The first of three programmes dug for the seeds of transgression: just where do we start going wrong? One of the boys from Liverpool had posters on his wall of various heroes of the computer age, plus Dennis the Menace and Michael Jackson. A lot of us grew up with Dennis and never hurt a flea but - without wishing to sound like the politically correct primary school head who wouldn't let her charges see Romeo and Juliet at Covent Garden - there wasn't a lot else to look up to on that wall. Or maybe parents should take the rap: another child argued that 'grown-ups break the law; why shouldn't we?'. There's no easy answer to that, except to say that when an adult nicks a car at least you can lock them up.
A frighteningly mature girl called Georgia said with a guilty smirk that 'adults do a lot of wrong in sex', and as the child of divorcees she should know. But she had forgiven her father for his affair because it was clear to her that he needed someone younger and more energetic. We didn't find out what her mother had to say to that. If this long-term project demonstrates anything, it is that the mind of a child is an endlessly supple and porous thing that somehow relies on its own self-designed architecture.

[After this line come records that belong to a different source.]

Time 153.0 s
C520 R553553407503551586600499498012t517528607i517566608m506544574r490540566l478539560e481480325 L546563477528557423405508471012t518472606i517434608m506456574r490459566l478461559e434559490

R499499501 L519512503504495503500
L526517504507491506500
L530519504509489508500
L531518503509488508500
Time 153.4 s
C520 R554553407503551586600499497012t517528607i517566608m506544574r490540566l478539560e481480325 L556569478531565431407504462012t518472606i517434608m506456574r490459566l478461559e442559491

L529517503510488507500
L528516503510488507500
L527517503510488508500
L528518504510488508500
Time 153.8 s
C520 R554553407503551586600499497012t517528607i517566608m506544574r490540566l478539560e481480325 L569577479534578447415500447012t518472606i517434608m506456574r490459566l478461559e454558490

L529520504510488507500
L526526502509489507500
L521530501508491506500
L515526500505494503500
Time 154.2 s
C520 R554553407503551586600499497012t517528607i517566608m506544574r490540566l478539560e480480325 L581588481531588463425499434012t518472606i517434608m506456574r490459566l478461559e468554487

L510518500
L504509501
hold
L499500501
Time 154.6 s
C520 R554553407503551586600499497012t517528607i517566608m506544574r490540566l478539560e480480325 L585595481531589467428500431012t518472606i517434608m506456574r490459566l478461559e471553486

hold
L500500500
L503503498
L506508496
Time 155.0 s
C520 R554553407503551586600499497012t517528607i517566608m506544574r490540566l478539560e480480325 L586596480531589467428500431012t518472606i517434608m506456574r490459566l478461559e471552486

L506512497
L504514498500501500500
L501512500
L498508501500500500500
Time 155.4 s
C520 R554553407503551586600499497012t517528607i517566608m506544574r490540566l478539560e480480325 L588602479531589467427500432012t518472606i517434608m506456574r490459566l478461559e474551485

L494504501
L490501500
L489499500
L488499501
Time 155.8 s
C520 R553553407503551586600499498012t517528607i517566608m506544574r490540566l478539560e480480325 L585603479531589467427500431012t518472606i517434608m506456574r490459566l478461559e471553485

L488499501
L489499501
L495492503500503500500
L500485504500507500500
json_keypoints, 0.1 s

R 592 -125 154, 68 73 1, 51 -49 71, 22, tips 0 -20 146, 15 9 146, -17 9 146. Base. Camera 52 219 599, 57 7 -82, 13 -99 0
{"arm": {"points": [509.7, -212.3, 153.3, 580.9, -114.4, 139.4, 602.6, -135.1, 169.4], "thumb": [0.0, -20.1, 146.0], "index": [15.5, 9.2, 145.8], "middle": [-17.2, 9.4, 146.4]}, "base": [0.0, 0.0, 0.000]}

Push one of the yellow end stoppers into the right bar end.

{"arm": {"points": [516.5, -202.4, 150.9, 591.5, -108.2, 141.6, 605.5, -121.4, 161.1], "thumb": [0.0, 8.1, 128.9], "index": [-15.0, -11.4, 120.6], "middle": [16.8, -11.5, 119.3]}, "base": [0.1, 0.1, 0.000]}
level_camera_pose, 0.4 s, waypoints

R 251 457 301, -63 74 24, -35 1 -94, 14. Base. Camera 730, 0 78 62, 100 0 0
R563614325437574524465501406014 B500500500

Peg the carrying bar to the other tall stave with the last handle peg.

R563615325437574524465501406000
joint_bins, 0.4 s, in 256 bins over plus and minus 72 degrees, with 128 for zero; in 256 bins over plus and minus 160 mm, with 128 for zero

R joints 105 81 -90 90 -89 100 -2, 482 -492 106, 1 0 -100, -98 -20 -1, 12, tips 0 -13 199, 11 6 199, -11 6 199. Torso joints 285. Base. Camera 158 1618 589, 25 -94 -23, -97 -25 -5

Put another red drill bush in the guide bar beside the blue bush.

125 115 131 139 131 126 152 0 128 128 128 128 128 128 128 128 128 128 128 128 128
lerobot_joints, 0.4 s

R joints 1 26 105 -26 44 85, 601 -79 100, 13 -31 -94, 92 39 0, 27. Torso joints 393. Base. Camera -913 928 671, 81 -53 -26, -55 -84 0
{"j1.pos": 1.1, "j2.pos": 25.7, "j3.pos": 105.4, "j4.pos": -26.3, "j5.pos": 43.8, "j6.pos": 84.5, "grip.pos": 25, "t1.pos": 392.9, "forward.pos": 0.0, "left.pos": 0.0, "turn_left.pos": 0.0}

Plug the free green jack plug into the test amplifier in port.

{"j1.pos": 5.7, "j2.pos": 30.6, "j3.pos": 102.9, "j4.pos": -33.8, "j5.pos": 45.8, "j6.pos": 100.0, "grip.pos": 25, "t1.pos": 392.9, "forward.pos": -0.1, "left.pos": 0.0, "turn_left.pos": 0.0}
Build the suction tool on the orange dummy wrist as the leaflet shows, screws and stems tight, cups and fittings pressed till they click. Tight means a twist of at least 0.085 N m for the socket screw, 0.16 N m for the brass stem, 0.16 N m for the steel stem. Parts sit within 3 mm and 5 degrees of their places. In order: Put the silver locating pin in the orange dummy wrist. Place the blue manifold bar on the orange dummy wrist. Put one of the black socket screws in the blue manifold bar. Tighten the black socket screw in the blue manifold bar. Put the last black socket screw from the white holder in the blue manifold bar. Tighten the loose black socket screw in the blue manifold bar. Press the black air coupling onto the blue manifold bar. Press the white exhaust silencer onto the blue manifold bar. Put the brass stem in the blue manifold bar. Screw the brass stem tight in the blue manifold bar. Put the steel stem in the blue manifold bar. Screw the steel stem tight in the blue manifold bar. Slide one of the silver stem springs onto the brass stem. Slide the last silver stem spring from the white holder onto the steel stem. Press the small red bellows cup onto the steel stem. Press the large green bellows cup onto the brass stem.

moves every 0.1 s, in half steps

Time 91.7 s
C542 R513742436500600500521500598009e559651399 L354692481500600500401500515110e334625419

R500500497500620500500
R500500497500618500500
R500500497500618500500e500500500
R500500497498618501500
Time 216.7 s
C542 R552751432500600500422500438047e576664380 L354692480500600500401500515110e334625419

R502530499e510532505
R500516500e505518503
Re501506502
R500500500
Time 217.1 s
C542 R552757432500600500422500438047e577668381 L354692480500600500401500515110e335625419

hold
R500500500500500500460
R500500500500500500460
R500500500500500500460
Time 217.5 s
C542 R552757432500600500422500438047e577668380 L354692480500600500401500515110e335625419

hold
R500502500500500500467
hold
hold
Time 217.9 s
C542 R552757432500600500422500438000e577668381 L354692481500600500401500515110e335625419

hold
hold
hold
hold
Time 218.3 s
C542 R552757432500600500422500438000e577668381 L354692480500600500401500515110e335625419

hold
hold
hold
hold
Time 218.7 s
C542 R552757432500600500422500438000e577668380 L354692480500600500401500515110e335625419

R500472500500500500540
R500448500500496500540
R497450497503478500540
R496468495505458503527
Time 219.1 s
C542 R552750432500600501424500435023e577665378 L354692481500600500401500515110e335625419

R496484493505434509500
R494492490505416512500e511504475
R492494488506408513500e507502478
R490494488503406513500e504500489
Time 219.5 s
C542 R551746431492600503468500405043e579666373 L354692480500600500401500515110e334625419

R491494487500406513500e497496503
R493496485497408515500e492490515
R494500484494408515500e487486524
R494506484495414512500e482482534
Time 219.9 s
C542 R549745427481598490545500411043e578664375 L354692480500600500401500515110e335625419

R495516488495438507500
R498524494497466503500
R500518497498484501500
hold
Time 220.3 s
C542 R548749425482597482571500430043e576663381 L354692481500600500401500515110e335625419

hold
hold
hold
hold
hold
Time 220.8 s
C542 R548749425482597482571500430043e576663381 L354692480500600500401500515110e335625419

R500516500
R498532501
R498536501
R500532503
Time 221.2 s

During her parents' separation Georgia became a shoulder to cry on, so that 'it almost felt to me that I was the mother and mummy was the child'. If, as Wordsworth said before they invented politically correct asexual phrasing, the child really is the father of the man, then heaven only knows what stalkers go through in their youth. The one stalker who consented to talk to Public Eye (BBC 2) was a lonely woman who obsessively wrote to the snooker player Stephen Hendry: 'Everyone else has people that care for them,' was her excuse, 'and I've got nobody.'
Hendry's manager advised her to stop. What happened? 'I sent pornographic items through the mail to him. I rang up his office and made obscene remarks on the Ansaphone.' Such clinical language, such detachment: no wonder these people believe they cause no harm. And as far as British (though, since 1990, not American) law is concerned, they aren't.
Another romantic reject who for seven years has ruined the life of a woman in St Austell wasn't quite so communicative, at least verbally. When he spotted a camera crew on his tale, the hypocrite went at them with a crow-bar, which is nothing to what most victims would like to do to people like him. But then that definitely is wrong, as even the law of the land knows.